2, we studied the correlation between RT 3DE and magnetic resonance imaging (MRI) in the measurement of right ventricular structure and the measurement of right ventricular function in TOF patients, so as to guide clinical operation.
3, we studied the clinical significance of myocardial function index in the evaluation of right heart function in patients with tetralogy of Fallot. We explored the effect of different operative methods (i.e. cross ring patch repair and outflow tract patch repair) on right ventricular function index during the operation of tetralogy of Fallot.

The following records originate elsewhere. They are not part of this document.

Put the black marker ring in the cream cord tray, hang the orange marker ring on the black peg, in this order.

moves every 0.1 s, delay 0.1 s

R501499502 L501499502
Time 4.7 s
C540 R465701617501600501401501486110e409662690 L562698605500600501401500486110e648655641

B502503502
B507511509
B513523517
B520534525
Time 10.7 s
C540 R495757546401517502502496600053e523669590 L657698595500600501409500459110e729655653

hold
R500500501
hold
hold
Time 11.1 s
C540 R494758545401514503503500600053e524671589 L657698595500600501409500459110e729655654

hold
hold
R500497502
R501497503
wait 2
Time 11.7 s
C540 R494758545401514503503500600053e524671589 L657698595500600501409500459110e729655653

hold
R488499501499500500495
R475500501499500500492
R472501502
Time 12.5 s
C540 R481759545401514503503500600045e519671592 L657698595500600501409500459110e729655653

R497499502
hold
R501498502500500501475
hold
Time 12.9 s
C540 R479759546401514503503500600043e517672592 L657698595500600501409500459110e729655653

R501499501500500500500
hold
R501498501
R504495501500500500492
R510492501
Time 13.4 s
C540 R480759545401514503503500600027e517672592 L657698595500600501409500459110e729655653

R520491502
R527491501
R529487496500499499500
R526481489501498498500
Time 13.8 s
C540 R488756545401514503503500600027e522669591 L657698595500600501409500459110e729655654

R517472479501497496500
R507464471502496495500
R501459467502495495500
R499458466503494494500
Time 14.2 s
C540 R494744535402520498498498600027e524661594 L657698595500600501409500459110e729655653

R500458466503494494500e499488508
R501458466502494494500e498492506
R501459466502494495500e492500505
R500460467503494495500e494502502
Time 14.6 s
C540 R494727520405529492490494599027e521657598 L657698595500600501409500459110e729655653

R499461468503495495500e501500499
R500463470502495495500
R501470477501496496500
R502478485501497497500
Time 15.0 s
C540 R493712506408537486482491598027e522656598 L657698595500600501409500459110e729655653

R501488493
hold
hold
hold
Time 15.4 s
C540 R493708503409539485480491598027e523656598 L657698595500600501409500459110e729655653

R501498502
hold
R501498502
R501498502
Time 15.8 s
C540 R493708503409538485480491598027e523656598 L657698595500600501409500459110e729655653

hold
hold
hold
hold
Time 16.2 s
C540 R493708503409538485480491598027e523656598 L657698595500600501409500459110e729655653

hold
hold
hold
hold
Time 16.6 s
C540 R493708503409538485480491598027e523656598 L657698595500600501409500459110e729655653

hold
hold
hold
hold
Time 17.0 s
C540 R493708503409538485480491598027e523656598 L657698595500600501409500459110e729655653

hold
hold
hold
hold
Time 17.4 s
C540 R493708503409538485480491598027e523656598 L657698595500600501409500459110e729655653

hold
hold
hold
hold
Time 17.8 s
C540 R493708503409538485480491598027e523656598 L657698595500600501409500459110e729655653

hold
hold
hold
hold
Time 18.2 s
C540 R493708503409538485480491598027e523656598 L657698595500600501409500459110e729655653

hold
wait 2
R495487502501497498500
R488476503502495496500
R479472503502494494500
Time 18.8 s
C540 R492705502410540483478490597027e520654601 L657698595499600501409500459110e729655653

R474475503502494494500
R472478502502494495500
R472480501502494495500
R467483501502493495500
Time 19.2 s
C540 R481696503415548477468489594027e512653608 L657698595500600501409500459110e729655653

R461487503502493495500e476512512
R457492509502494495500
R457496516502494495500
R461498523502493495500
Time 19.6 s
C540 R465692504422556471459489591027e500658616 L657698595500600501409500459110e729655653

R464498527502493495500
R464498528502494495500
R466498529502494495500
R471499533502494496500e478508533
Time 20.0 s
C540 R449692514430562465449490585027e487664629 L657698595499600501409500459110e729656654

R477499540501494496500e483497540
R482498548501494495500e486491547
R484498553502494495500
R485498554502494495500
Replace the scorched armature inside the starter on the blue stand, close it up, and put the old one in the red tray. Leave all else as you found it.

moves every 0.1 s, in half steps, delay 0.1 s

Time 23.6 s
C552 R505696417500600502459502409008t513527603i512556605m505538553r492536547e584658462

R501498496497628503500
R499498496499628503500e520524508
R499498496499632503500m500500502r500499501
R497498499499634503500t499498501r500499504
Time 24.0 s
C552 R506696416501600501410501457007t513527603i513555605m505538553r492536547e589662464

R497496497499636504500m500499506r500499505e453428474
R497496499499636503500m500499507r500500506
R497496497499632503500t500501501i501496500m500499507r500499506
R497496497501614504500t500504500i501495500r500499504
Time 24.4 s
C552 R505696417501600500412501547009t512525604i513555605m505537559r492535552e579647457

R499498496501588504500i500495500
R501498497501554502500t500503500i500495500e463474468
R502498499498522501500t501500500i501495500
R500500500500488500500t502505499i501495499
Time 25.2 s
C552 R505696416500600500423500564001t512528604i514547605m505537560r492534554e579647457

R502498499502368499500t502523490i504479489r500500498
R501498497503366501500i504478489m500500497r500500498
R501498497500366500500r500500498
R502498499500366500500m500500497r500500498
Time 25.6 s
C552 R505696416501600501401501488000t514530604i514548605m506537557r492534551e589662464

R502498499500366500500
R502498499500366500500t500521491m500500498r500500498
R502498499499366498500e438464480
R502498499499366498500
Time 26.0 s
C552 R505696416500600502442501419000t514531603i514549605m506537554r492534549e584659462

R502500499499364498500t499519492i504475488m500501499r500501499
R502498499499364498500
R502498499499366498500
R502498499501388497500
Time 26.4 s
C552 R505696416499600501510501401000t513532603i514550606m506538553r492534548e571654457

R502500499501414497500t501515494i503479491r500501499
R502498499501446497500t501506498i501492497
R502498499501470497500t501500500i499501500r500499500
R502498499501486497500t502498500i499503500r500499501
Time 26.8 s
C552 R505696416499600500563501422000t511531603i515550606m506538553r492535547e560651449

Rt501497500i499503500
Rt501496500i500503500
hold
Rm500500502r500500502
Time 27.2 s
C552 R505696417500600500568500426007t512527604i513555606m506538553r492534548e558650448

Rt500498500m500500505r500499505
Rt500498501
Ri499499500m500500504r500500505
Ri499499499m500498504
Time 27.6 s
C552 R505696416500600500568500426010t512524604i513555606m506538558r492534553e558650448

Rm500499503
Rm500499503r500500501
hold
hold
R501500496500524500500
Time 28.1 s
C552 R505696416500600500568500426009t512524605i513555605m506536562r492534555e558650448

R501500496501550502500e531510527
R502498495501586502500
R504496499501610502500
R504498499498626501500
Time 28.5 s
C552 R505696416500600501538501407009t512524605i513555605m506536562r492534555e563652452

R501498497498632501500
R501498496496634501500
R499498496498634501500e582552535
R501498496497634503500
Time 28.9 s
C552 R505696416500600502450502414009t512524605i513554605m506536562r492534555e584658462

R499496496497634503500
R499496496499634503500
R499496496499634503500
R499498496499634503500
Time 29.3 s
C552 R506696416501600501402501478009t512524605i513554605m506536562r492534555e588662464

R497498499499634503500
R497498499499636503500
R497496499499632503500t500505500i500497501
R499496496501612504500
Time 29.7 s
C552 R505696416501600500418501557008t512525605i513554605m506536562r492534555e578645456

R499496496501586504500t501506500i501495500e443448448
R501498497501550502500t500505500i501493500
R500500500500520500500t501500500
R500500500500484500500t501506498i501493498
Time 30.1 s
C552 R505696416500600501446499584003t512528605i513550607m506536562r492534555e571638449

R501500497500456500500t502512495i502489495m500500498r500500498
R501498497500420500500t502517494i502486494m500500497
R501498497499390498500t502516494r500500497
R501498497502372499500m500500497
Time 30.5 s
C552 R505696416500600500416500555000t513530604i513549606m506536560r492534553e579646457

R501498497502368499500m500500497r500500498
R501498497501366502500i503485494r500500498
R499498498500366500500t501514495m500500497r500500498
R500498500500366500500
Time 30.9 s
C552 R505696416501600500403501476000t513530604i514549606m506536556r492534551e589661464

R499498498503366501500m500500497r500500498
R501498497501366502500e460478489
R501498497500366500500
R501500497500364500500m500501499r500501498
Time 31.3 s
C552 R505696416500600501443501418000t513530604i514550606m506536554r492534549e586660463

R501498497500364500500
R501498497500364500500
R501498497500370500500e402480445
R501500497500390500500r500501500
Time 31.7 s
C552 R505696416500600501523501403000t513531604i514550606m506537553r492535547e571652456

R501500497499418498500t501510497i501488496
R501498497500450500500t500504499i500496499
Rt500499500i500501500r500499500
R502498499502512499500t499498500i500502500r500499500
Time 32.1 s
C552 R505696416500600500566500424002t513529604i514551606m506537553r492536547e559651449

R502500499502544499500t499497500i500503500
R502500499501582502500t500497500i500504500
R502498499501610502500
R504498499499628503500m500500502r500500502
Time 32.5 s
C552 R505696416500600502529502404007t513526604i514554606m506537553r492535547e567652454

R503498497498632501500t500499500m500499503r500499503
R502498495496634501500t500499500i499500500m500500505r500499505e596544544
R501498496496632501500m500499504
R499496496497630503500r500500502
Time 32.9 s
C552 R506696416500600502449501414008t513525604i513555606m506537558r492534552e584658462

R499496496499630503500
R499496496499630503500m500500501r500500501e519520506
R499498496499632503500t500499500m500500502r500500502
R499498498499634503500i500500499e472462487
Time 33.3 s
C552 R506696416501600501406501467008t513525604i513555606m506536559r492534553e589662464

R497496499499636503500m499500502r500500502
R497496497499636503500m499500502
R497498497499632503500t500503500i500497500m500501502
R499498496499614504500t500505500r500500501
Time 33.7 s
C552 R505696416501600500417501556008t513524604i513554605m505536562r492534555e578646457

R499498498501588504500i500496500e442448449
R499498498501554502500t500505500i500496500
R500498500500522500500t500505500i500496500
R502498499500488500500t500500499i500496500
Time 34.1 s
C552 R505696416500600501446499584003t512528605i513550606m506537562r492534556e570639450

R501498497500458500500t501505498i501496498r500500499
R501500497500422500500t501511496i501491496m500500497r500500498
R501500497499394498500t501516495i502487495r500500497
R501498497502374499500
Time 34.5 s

Methods: from January 2011 October -2013 year survival after radical surgery of tetralogy of Fallot, other heart malformation with surgery need to synchronize repair in treatment of patients with heart disease were excluded in 30 cases. All 30 cases of TOF patients in open heart radical surgery of tetralogy of Fallot underwent one stage, the record of operation time, open heart surgery under cardiopulmonary bypass time, tracheal intubation and noninvasive positive pressure ventilation time, ICU stay time and postoperative nutrition myocardial polarization time; all underwent tetralogy of Fallot surgery in patients who underwent 64 slice spiral CT examination and real-time three-dimensional echocardiography. Two methods of using measured right ventricular end diastolic volume and end systolic volume and ejection fraction was calculated; the correlation between two kinds of examination methods. After 3 months and 6 months were measured in patients with right ventricular heart surgery Muscle function index, and the application of real-time three-dimensional echocardiography right ventricular end diastolic volume, end diastolic volume, right ventricular ejection fraction calculation. The preoperative and postoperative stage (after 3 months and 6 months after operation) the measured data were analyzed. The measured data were the application of standard deviation (x + s). SPSS13.0 software was used for statistical analysis.